Aussi, mes chers amis, ayez toujours devant les yeux cette image de saint Étienne. Comme saint Étienne vous verrez la gloire du Bon Dieu et la présence de Notre Seigneur à la droite de son Père, présent dans la Sainte Eucharistie, dans le Saint Sacrifice de la messe. Et ainsi, vous serez attachés de tout votre cœur, de toute votre âme, à votre fonction de diacre et plus tard à votre fonction sacerdotale. Et vous ferez du bien, vous ferez descendre Dieu dans les âmes et vous donnerez Dieu aux âmes et vous donnerez l’éternité à ceux qui sont dans le temps, mais qui sont faits pour l’éternité. Voilà ce à quoi vous devez aspirer.

Demandons à la très Sainte Vierge Marie, demandons à saint Joseph, demandons à saint Jean, l’apôtre saint Jean qui a si bien compris ces choses de nous soutenir. Lisez, relisez souvent ses Épîtres enflammées et qui montrent cette distinction fondamentale entre la Lumière et les ténèbres.

Si saint Étienne a vu cette gloire de Dieu, il a vu la lumière, la Lumière de Dieu. Et lorsque nous disons, au début de la messe : Judica me, Deus, et discerne causam meam de gente non sancta : « Ô Dieu, jugez-moi et séparez-moi de ceux qui ne sont pas saints », il semble que nous nous disions les purs et les autres les impurs.

Mais la vérité est là ! Nous ne pouvons pas nier qu’il y a ceux qui ne veulent pas de Notre Seigneur Jésus-Christ, comme je viens de vous le lire dans cet hymne : La foule scélérate dit : Nous ne voulons pas du Christ-Roi.
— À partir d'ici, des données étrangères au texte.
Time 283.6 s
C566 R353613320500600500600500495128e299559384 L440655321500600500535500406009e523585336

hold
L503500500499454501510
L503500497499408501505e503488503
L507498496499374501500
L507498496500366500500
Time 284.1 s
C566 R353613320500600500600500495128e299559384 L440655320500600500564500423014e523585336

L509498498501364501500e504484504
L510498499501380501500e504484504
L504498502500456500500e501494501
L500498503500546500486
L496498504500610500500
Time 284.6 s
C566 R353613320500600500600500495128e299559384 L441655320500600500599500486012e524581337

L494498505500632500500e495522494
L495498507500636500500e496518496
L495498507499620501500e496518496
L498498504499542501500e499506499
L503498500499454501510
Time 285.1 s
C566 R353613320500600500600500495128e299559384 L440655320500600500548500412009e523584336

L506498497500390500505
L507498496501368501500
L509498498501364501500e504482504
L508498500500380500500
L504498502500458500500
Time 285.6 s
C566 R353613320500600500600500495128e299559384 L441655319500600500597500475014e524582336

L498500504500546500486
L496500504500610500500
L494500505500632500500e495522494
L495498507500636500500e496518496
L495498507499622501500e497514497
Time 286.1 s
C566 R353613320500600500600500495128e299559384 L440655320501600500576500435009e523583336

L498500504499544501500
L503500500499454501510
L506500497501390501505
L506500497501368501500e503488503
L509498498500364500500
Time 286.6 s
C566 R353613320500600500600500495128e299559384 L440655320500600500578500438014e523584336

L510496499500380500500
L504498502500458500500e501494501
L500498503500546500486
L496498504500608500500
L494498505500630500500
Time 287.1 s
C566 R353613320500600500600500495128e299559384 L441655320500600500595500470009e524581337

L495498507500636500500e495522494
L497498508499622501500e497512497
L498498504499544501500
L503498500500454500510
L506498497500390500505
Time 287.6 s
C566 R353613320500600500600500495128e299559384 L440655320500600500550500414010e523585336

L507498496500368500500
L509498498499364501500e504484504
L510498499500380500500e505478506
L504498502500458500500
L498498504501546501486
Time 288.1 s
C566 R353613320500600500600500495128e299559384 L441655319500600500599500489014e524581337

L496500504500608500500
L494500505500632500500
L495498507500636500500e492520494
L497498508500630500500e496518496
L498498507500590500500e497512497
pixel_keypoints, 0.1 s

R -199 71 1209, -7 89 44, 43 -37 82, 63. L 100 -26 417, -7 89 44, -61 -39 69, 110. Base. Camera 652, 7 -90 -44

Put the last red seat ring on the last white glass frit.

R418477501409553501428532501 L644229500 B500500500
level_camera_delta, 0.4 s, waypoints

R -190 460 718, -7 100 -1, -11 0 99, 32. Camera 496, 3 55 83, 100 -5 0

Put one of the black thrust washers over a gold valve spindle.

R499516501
Nous ne voulons pas du Christ-Roi. Mais elle existe cette foule ; elle est partout dans le monde. Plus que jamais on dit cette parole : Nous ne voulons pas du Christ-Roi.

Eh bien pour nous, au contraire, nous devons toujours affirmer ce désir, cette volonté de rechercher toujours le règne de Notre Seigneur, le règne de Notre Seigneur dans nos cœurs, le règne de Notre Seigneur dans toutes les familles, règne de Notre Seigneur dans la Cité.

Comment pourrons nous alors prononcer les paroles du Pater noster : adveniat regnum tuum, si nous n’avons pas dans nos cœurs, le désir de répandre son règne partout ; qu’il n’y ait pas un endroit ; qu’il n’y ait pas une personne qui ne soit soumise à Notre Seigneur Jésus-Christ ?

Et s’il ne se réalise pas sur la terre, nous le savons bien, cela se réalisera au Ciel. Fiat voluntas tua sicut in cœlo et in terra : « Que votre volonté soit faite sur la terre comme au Ciel ».

Au Ciel la volonté de Dieu sera faite. Au Ciel il n’y aura que Notre Seigneur Jésus-Christ qui sera le Roi de tous les élus et personne d’autre. Voilà ce que nous devons croire. Voilà ce qui doit être 124

l’objet de notre foi et que jamais personne n’ose tenter de diminuer notre foi ; que jamais personne n’ose nous dire que cela n’est pas notre foi et la foi de toute l’Église, la foi que nous devons conserver, la foi que nous devons répandre.

Au nom du Père et du Fils et du Saint-Esprit. Ainsi soit-il.